БЕЛЫЙ СТАРЕЦ. В открытом бою вам его не одолеть. Но у нас есть одна тайна. Когда исполнилось желание Туяа, Саран на мгновение ослеп и потерял свой меч. (Показывает меч.) Наши кузнецы перековали его. Только этим мечом можно повергнуть Сарана.
БАТО. А кому он достанется?
БЕЛЫЙ СТАРЕЦ. Только безгрешное дитя может владеть им.
БАТО. Опять эта безгрешная Туяа. Как все лучшее, так сразу ей.
ОТЕЦ БАТО. Не злись, сынок. У меня тоже для тебя есть подарок. Это я ковал меч. Он был слишком большим, и я сделал из него два меча. (Достает меч.) Тот, что легче и ярче, я сделал для Туяа. А этот я выковал для тебя!

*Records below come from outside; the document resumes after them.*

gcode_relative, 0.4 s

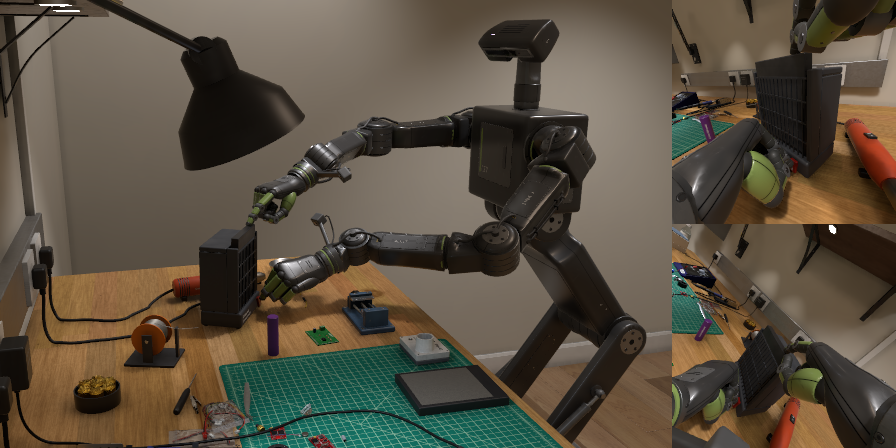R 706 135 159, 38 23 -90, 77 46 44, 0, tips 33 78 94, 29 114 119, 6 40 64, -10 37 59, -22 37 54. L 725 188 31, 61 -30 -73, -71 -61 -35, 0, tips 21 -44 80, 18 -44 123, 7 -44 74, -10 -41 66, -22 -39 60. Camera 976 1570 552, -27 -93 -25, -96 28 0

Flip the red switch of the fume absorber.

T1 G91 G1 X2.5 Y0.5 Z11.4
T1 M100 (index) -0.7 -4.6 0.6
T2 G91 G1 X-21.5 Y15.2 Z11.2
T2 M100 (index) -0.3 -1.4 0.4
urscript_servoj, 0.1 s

БЕЛЫЙ СТАРЕЦ. Запомните, эти мечи живые, и все ваши чувства будут отражаться в их блеске. Если вами овладеет страх, и мечи будут светиться страхом. Загоритесь желанием победить – мечи вам помогут достичь своей цели. Саран спрятался в темном ущелье. Хочча покажет вам дорогу. У вас есть одна ночь, чтобы отдохнуть и собраться.
Белый старец уходит. Уходит и Бато со своими родителями. Туяа присаживается на камень, достает из ножен меч, любуется клинком.

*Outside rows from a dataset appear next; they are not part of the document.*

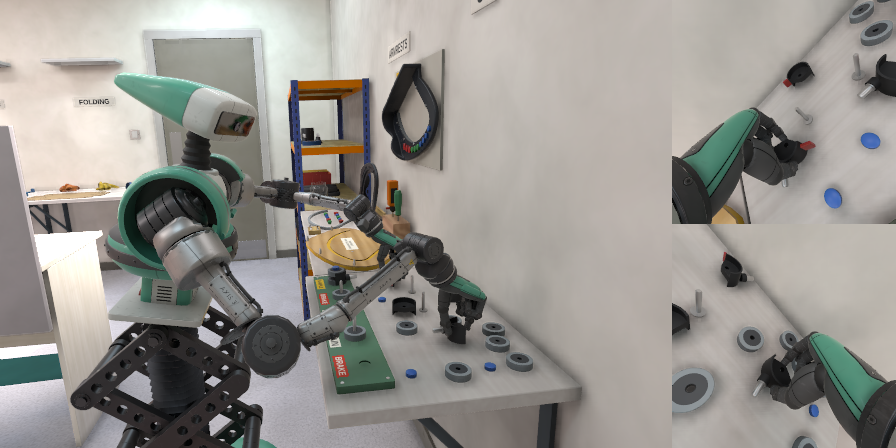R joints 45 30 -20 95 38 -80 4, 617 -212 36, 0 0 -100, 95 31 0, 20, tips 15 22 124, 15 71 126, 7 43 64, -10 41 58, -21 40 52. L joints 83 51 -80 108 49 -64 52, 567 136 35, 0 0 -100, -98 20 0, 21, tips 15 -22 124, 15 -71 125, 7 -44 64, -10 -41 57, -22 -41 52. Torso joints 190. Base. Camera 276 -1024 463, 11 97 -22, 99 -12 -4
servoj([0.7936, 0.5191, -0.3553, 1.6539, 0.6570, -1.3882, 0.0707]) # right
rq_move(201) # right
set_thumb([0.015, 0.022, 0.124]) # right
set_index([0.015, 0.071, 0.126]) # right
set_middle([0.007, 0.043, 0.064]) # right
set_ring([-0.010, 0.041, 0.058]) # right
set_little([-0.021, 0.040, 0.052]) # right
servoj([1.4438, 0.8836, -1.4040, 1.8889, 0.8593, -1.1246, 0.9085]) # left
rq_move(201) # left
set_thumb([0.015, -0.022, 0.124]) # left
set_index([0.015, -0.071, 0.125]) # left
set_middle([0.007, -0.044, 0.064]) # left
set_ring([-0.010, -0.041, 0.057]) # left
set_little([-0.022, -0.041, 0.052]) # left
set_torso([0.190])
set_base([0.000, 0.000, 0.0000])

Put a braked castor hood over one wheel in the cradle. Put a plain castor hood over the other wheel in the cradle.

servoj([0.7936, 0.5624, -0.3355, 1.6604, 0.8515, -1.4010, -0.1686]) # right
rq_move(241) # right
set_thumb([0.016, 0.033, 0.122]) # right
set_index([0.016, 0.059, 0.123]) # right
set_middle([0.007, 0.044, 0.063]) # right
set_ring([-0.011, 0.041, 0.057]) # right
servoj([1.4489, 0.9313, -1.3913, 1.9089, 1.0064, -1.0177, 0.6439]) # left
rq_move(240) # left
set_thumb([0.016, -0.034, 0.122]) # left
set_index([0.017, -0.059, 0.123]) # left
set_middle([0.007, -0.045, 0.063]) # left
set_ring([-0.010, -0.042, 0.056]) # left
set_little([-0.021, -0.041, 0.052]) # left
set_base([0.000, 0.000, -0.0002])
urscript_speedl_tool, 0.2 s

Сзади к ней подходит Хочча.
ХОЧЧА. Ты всё время о чем-то грустишь.
ТУЯА (встает). Я задумалась.
ХОЧЧА. Волнуешься перед походом?
ТУЯА. Скажи мне, Хочча. Я загадала желание, чтобы моя мама всегда была рядом со мной. Но почему ее до сих пор нет?
ХОЧЧА. Потому что твое желание послужило жертвой ради победы над злом, которое исходило от Сарана.
ТУЯА. Как это?
ХОЧЧА. Иногда хорошим людям приходится чем-то жертвовать, чтобы победить плохих. Помнишь те сказки, где один богатырь погибал ради того, чтобы остальные одержали победу? Он отдавал самое дорогое, что у него было, свою жизнь, ради других. А ты захотела увидеть свою маму. Когда над тобой нависла угроза, ты думала о самом дорогом для тебя. И это самое дорогое лишило сил злого Сарана.

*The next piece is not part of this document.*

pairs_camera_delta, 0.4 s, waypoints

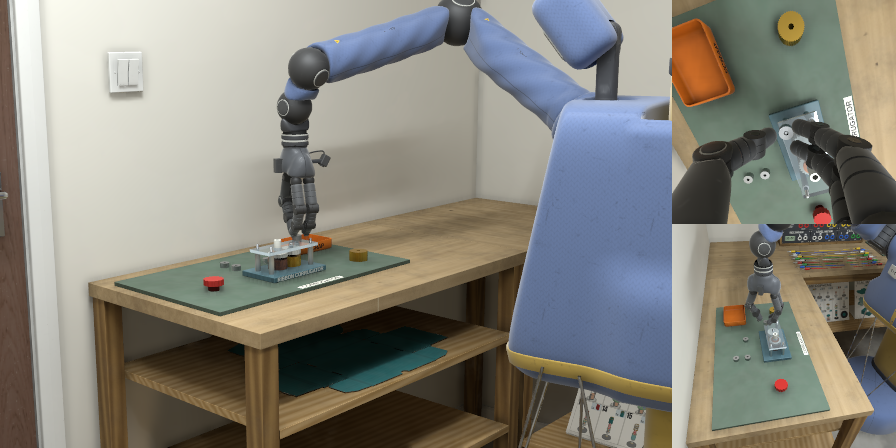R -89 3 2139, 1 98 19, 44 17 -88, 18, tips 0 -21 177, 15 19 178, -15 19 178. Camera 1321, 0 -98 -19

ТУЯА. Значит, я никогда не увижу свою маму?
ХОЧЧА. Не торопи сказку, Туяа. Нас ждет очень трудный путь. Тебе надо отдохнуть. Ложись, поспи. А я тебе спою.
ТУЯА. Ты умеешь петь как люди?
ХОЧЧА. Я когда-то была человеком.
ТУЯА. А за что ты стала собакой?
ХОЧЧА. Собакой я стала в награду. И в утешение. Спи…
Туяа укладывается прямо на земле.
ТУЯА. Хочешь, я расскажу тебе, зачем мы пришли к щели грешников?
ХОЧЧА. Хочу.
ТУЯА. Я хотела избавиться от всех своих грехов. Я так много хулиганила, так много дралась… Даже воровала! А тот старик в лагере сказал, что плохие поступки отталкивают наши мечты. А я мечтала увидеть маму. (Сквозь сон.) Вот я и решила избавиться…
ХОЧЧА. Спи…
Она затягивает ласковый, слегка заунывный мотив колыбельной песни. Туяа окончательно засыпает. Появляется Белый старец.
БЕЛЫЙ СТАРЕЦ (жестко). Нельзя, чтобы она догадалась, кто ты на самом деле.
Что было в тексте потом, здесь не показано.